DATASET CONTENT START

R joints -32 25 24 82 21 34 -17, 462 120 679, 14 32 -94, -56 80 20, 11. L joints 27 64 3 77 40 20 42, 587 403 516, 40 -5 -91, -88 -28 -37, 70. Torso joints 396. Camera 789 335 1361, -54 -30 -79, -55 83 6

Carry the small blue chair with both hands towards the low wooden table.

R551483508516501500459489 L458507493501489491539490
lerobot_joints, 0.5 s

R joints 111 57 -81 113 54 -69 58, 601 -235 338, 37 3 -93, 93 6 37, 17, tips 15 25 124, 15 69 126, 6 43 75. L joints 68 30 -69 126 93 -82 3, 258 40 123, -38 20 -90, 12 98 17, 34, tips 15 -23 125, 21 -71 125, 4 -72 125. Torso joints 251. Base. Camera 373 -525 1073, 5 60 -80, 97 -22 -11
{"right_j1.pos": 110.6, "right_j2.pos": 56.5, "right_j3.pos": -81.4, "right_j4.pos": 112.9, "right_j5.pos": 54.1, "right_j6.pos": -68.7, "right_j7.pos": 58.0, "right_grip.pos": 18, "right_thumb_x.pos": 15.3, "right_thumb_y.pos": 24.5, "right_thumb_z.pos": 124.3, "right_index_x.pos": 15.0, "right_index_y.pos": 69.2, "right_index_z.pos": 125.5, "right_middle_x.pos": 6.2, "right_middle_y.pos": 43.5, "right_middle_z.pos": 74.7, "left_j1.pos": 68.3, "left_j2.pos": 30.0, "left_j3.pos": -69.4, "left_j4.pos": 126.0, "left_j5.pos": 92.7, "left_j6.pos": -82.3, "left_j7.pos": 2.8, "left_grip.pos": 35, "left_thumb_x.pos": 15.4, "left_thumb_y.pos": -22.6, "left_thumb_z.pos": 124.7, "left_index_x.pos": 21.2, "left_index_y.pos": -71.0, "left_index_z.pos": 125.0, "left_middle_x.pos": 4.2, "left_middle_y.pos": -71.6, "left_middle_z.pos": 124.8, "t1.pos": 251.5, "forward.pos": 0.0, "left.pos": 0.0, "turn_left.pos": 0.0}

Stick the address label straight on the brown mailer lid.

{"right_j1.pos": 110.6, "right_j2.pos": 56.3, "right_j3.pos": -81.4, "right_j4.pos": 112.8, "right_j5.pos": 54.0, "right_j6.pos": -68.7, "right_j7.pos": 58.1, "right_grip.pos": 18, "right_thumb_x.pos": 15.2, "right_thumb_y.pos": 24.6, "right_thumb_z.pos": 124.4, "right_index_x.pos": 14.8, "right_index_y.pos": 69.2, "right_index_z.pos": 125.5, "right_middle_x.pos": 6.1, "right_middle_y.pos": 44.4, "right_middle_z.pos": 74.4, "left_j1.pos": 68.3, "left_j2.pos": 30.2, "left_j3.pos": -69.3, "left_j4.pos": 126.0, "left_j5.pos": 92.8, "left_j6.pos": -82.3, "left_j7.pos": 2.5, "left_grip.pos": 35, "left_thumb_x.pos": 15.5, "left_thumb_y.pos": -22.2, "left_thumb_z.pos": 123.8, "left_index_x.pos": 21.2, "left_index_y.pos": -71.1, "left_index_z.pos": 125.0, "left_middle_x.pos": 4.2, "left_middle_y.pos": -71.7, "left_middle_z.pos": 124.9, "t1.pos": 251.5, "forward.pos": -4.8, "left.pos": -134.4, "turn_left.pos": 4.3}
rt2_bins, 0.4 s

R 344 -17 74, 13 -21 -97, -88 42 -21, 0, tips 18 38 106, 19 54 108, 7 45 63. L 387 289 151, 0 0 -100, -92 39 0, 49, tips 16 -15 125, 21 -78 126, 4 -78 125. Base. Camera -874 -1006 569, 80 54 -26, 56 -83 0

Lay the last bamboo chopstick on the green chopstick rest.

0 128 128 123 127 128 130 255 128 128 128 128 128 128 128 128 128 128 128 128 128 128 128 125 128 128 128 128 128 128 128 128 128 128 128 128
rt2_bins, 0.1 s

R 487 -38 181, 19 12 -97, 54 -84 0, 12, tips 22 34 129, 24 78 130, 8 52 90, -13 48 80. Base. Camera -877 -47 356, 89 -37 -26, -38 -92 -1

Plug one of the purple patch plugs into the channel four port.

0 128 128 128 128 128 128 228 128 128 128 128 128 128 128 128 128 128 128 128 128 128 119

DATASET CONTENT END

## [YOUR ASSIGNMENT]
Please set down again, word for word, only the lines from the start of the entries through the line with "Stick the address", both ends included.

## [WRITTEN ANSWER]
R joints -32 25 24 82 21 34 -17, 462 120 679, 14 32 -94, -56 80 20, 11. L joints 27 64 3 77 40 20 42, 587 403 516, 40 -5 -91, -88 -28 -37, 70. Torso joints 396. Camera 789 335 1361, -54 -30 -79, -55 83 6

Carry the small blue chair with both hands towards the low wooden table.

R551483508516501500459489 L458507493501489491539490
lerobot_joints, 0.5 s

R joints 111 57 -81 113 54 -69 58, 601 -235 338, 37 3 -93, 93 6 37, 17, tips 15 25 124, 15 69 126, 6 43 75. L joints 68 30 -69 126 93 -82 3, 258 40 123, -38 20 -90, 12 98 17, 34, tips 15 -23 125, 21 -71 125, 4 -72 125. Torso joints 251. Base. Camera 373 -525 1073, 5 60 -80, 97 -22 -11
{"right_j1.pos": 110.6, "right_j2.pos": 56.5, "right_j3.pos": -81.4, "right_j4.pos": 112.9, "right_j5.pos": 54.1, "right_j6.pos": -68.7, "right_j7.pos": 58.0, "right_grip.pos": 18, "right_thumb_x.pos": 15.3, "right_thumb_y.pos": 24.5, "right_thumb_z.pos": 124.3, "right_index_x.pos": 15.0, "right_index_y.pos": 69.2, "right_index_z.pos": 125.5, "right_middle_x.pos": 6.2, "right_middle_y.pos": 43.5, "right_middle_z.pos": 74.7, "left_j1.pos": 68.3, "left_j2.pos": 30.0, "left_j3.pos": -69.4, "left_j4.pos": 126.0, "left_j5.pos": 92.7, "left_j6.pos": -82.3, "left_j7.pos": 2.8, "left_grip.pos": 35, "left_thumb_x.pos": 15.4, "left_thumb_y.pos": -22.6, "left_thumb_z.pos": 124.7, "left_index_x.pos": 21.2, "left_index_y.pos": -71.0, "left_index_z.pos": 125.0, "left_middle_x.pos": 4.2, "left_middle_y.pos": -71.6, "left_middle_z.pos": 124.8, "t1.pos": 251.5, "forward.pos": 0.0, "left.pos": 0.0, "turn_left.pos": 0.0}

Stick the address label straight on the brown mailer lid.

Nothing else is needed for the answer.